A iniciativa brasileira atende a uma recomendação da Organização das Nações Unidas (ONU), que desde 2005 convida os países a reservarem esse dia para lembrar as vítimas de acidentes e refletir sobre a segurança viária.

A norma teve origem no Projeto de Lei 7801/10 e foi aprovada com o intuito de ir além de uma simples homenagem. Segundo o relator da proposta, o deputado federal Toninho Wandscheer (PP), o objetivo é incentivar a responsabilidade coletiva na busca por soluções que reduzam as fatalidades em todo o território nacional. A criação da data soma-se a outros esforços legislativos, como a Lei 15.389/26, que instituiu o dia 7 de maio como o Dia Nacional em Memória das Vítimas do Trânsito.

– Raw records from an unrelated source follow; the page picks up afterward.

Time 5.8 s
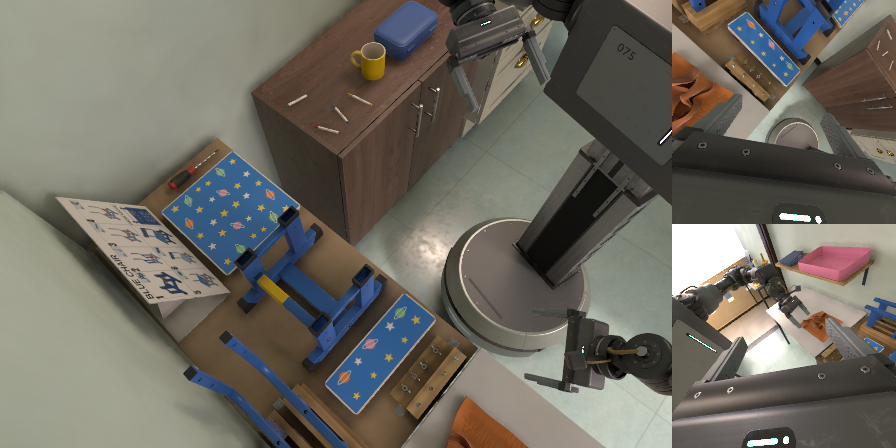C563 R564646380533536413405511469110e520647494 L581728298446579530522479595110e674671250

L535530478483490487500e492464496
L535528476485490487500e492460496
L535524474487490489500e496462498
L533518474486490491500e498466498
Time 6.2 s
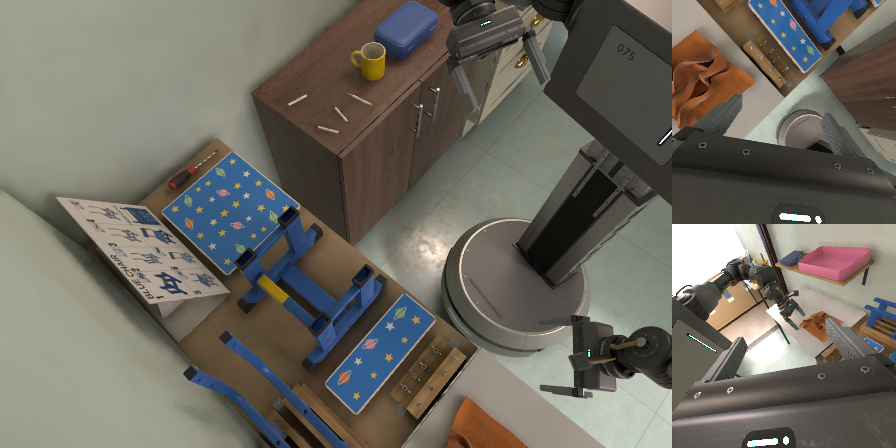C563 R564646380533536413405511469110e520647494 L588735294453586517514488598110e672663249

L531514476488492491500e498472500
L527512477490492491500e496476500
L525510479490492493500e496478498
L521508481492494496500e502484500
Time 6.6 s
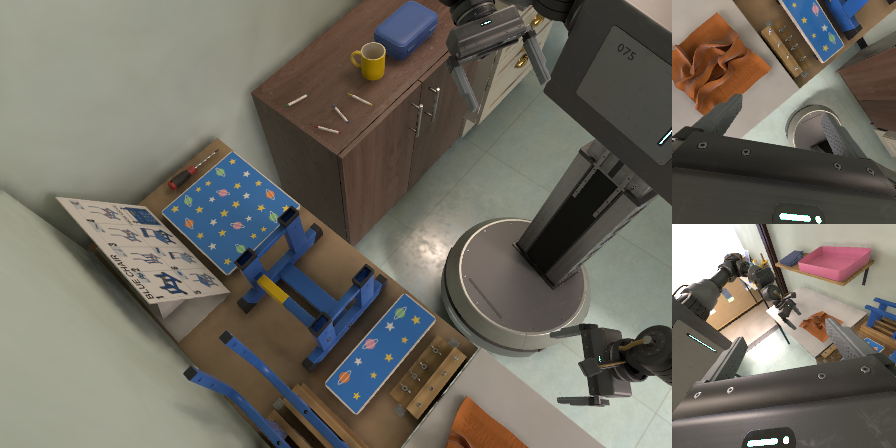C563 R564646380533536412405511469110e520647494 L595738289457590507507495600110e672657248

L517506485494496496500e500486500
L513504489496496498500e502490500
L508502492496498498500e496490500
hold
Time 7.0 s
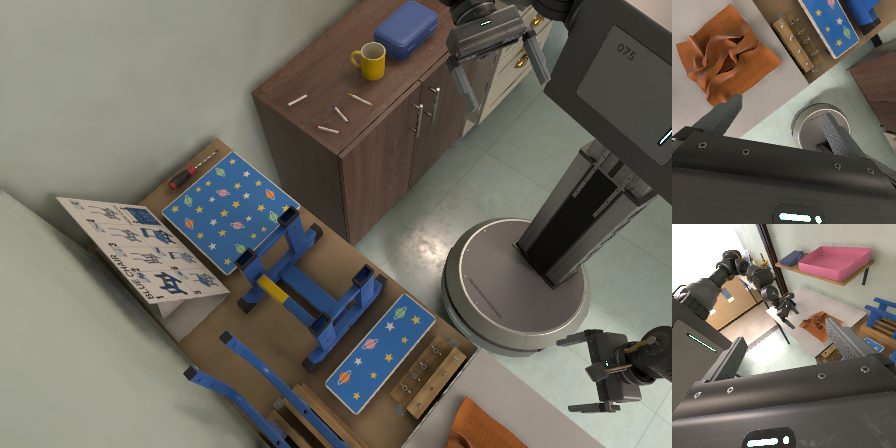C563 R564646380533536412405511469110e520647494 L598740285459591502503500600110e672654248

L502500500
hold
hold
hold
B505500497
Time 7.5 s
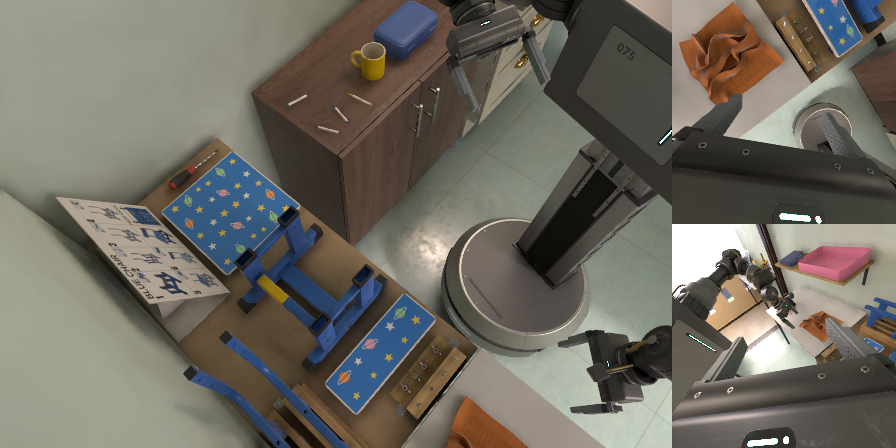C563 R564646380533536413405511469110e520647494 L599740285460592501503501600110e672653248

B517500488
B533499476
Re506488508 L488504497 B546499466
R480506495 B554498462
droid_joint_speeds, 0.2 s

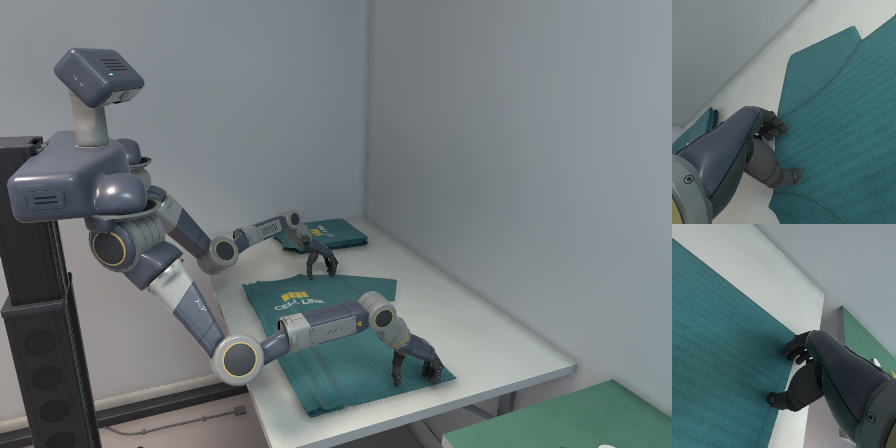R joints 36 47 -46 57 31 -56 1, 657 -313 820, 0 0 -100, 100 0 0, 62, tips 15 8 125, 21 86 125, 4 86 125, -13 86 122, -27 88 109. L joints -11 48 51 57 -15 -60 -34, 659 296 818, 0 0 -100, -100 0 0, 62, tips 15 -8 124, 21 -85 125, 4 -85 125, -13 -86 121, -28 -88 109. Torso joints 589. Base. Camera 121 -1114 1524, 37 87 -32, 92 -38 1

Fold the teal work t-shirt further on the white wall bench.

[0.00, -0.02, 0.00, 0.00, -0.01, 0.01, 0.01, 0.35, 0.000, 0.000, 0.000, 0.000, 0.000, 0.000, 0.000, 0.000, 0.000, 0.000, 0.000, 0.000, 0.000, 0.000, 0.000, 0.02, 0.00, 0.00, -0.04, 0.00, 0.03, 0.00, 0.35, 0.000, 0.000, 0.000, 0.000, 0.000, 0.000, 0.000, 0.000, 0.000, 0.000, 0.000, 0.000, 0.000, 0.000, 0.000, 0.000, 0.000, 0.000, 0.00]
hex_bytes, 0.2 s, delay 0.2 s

CRESCIMENTO DA VIOLÊNCIA VIÁRIA NO BRASIL

A oficialização da data ocorre em um momento crítico, conforme apontam os dados do Atlas da Violência 2026. O estudo revela que as motocicletas se consolidaram como o principal vetor de mortalidade no trânsito brasileiro, sendo responsáveis por 41,6% dos óbitos viários totais em 2024. Entre 2019 e 2024, o número de mortes envolvendo esse modal cresceu expressivos 38%, saltando de 11.182 para 15.459 óbitos anuais, o que representa uma mudança estrutural profunda na segurança viária do País.

Pesquisadores associam esse aumento letal à precarização do trabalho e à expansão desenfreada dos aplicativos de transporte e entrega, como Uber e 99 Moto. A pressão por produtividade e as jornadas exaustivas transformaram os motociclistas em um dos grupos mais vulneráveis. O impacto é particularmente severo nas regiões Norte e Nordeste; no Piauí, por exemplo, as motos protagonizam 72,7% das fatalidades registradas, evidenciando como a ausência de fiscalização e de alternativas de mobilidade segura agrava o cenário regional.

Para reverter essa tendência de alta na letalidade, o Atlas da Violência propõe uma agenda urgente de políticas públicas que inclua a redução de velocidade em vias urbanas e o fortalecimento do transporte público. Além disso, defende-se a aplicação efetiva de recursos do Fundo Nacional de Segurança no Trânsito (Funset) para educação e a criação de um Órgão Nacional de Segurança dos Transportes.